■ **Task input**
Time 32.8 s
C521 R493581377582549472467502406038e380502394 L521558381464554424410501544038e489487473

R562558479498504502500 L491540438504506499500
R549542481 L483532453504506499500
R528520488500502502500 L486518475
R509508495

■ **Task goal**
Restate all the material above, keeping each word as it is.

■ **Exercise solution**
Time 32.8 s
C521 R493581377582549472467502406038e380502394 L521558381464554424410501544038e489487473

R562558479498504502500 L491540438504506499500
R549542481 L483532453504506499500
R528520488500502502500 L486518475
R509508495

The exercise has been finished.